Nuclei Customized DSP InstructionsΒΆ

__STATIC_FORCEINLINE unsigned long long __RV_DKHM8(unsigned long long a, unsigned long long b)
__STATIC_FORCEINLINE unsigned long long __RV_DKHM16(unsigned long long a, unsigned long long b)
__STATIC_FORCEINLINE unsigned long long __RV_DKABS8(unsigned long long a)
__STATIC_FORCEINLINE unsigned long long __RV_DKABS16(unsigned long long a)
__STATIC_FORCEINLINE unsigned long long __RV_DKSLRA8(unsigned long long a, int b)
__STATIC_FORCEINLINE unsigned long long __RV_DKSLRA16(unsigned long long a, int b)
__STATIC_FORCEINLINE unsigned long long __RV_DKADD8(unsigned long long a, unsigned long long b)
__STATIC_FORCEINLINE unsigned long long __RV_DKADD16(unsigned long long a, unsigned long long b)
__STATIC_FORCEINLINE unsigned long long __RV_DKSUB8(unsigned long long a, unsigned long long b)
__STATIC_FORCEINLINE unsigned long long __RV_DKSUB16(unsigned long long a, unsigned long long b)
__STATIC_FORCEINLINE unsigned long __RV_EXPD80(unsigned long a)
__STATIC_FORCEINLINE unsigned long __RV_EXPD81(unsigned long a)
__STATIC_FORCEINLINE unsigned long __RV_EXPD82(unsigned long a)
__STATIC_FORCEINLINE unsigned long __RV_EXPD83(unsigned long a)
group NMSIS_Core_DSP_Intrinsic_NUCLEI_CUSTOM

(RV32 only)Nuclei Customized DSP Instructions

This is Nuclei customized DSP instructions only for RV32

Functions

__STATIC_FORCEINLINE unsigned long long __RV_DKHM8(unsigned long long a, unsigned long long b)

DKHM8 (64-bit SIMD Signed Saturating Q7 Multiply)

Type: SIMD

Syntax:

DKHM8 Rd, Rs1, Rs2
# Rd, Rs1, Rs2 are all even/odd pair of registers

Purpose:

Do Q7xQ7 element multiplications simultaneously.
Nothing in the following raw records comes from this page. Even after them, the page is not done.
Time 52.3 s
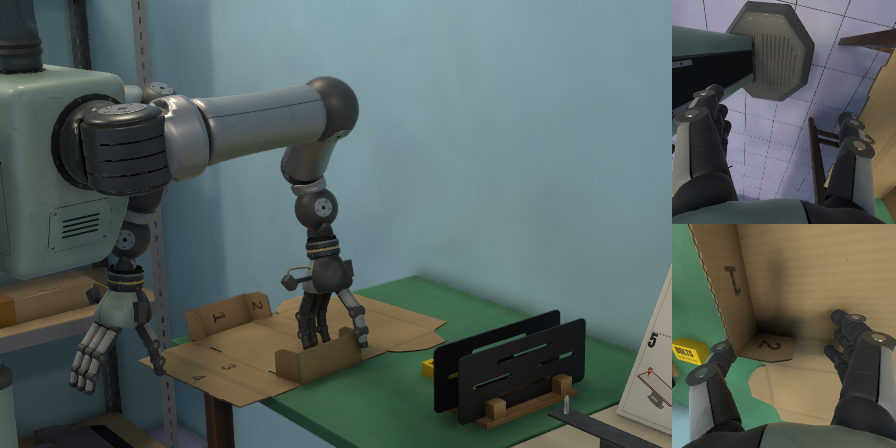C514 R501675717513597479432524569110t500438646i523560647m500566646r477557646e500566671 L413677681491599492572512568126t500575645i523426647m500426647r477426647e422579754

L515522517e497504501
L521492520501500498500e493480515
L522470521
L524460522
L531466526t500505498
The Q14 results are then reduced to Q7 numbers again.

Description:

For the

DKHM8 instruction, multiply the top 8-bit Q7 content of 16-bit chunks in Rs1 with the top 8-bit Q7 content of 16-bit chunks in Rs2. At the same time, multiply the bottom 8-bit Q7 content of 16-bit chunks in Rs1 with the bottom 8-bit Q7 content of 16-bit chunks in Rs2.

The Q14 results are then right-shifted 7-bits and saturated into Q7 values. The Q7 results are then written into Rd. When both the two Q7 inputs of a multiplication are 0x80, saturation will happen. The result will be saturated to 0x7F and the overflow flag OV will be set.

Operations:

op1t = Rs1.B[x+1]; op2t = Rs2.B[x+1]; // top
op1b = Rs1.B[x]; op2b = Rs2.B[x]; // bottom
for ((aop,bop,res) in [(op1t,op2t,rest), (op1b,op2b,resb)]) {
  if (0x80 != aop | 0x80 != bop) {
    res = (aop s* bop) >> 7;
  } else {
    res= 0x7F;
    OV = 1;
  }
}
Rd.H[x/2] = concat(rest, resb);
for RV32, x=0,2,4,6

Return

value stored in unsigned long long type

Parameters
  • [in] a: unsigned long long type of value stored in a

  • [in] b: unsigned long long type of value stored in b

__STATIC_FORCEINLINE unsigned long long __RV_DKHM16(unsigned long long a, unsigned long long b)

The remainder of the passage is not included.